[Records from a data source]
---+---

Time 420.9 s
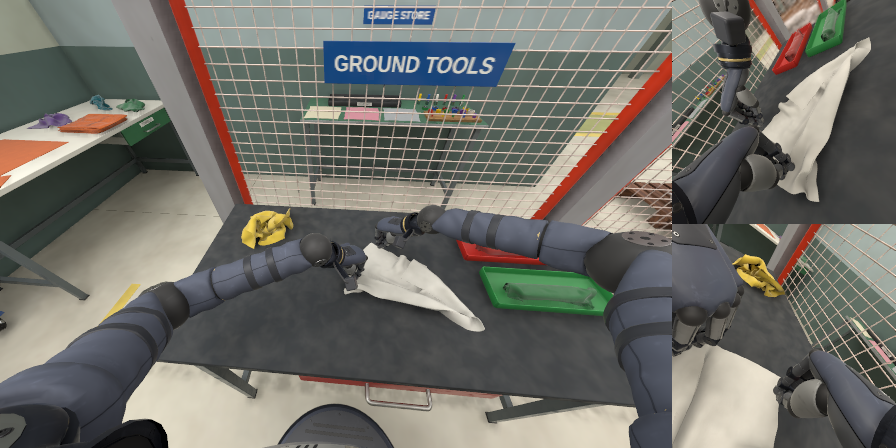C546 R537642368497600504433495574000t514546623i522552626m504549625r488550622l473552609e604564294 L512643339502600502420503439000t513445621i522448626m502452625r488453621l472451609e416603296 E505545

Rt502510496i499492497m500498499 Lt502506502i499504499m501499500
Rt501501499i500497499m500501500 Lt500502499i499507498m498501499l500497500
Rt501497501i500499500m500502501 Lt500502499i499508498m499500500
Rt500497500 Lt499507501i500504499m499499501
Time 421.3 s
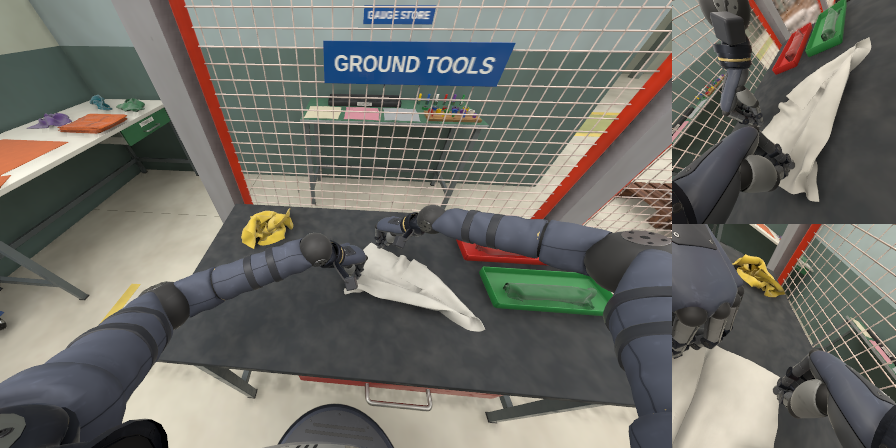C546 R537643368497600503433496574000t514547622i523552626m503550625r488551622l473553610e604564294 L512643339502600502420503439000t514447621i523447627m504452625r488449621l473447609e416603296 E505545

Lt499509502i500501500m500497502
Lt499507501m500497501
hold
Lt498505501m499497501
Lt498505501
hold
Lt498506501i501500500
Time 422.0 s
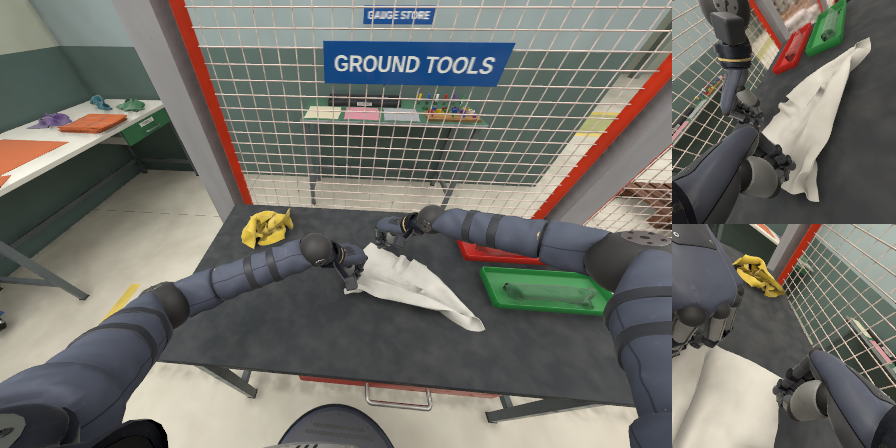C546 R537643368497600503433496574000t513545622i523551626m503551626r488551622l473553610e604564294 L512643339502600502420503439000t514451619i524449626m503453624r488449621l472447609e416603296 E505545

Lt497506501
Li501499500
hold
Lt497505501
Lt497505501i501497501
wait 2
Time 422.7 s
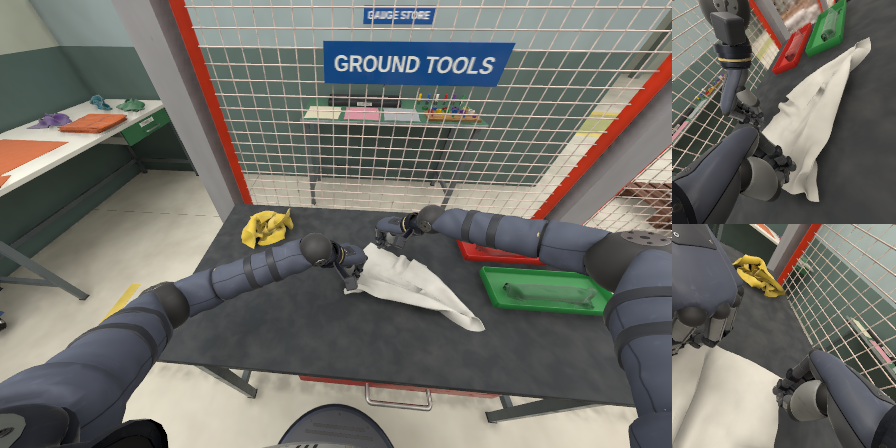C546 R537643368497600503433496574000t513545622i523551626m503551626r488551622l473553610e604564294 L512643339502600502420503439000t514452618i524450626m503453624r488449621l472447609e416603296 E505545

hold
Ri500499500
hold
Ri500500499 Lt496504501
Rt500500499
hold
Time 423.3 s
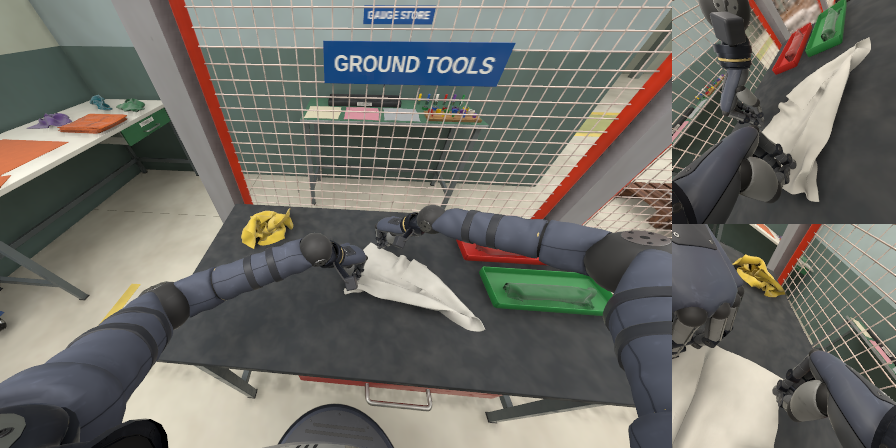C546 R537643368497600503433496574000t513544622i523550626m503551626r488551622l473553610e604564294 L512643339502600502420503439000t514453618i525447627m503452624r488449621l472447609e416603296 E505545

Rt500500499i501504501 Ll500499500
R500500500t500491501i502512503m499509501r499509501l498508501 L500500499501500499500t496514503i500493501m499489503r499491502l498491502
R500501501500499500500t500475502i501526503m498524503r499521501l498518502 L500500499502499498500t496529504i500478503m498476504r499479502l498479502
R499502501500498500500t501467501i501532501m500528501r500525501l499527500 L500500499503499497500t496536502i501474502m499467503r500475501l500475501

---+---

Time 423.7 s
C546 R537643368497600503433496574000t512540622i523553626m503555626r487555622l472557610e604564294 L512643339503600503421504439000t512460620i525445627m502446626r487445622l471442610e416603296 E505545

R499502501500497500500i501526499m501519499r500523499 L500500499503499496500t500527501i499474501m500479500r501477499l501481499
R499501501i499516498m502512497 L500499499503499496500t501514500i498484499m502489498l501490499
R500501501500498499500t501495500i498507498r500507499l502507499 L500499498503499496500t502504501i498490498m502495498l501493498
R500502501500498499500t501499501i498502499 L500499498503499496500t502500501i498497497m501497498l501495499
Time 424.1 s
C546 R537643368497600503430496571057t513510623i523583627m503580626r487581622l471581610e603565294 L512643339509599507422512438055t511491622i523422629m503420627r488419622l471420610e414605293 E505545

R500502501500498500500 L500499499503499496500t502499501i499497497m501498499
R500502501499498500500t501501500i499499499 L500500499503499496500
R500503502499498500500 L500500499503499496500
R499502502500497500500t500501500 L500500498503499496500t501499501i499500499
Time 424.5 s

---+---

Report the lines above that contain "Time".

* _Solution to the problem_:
Time 420.9 s
Time 421.3 s
Time 422.0 s
Time 422.7 s
Time 423.3 s
Time 423.7 s
Time 424.1 s
Time 424.5 s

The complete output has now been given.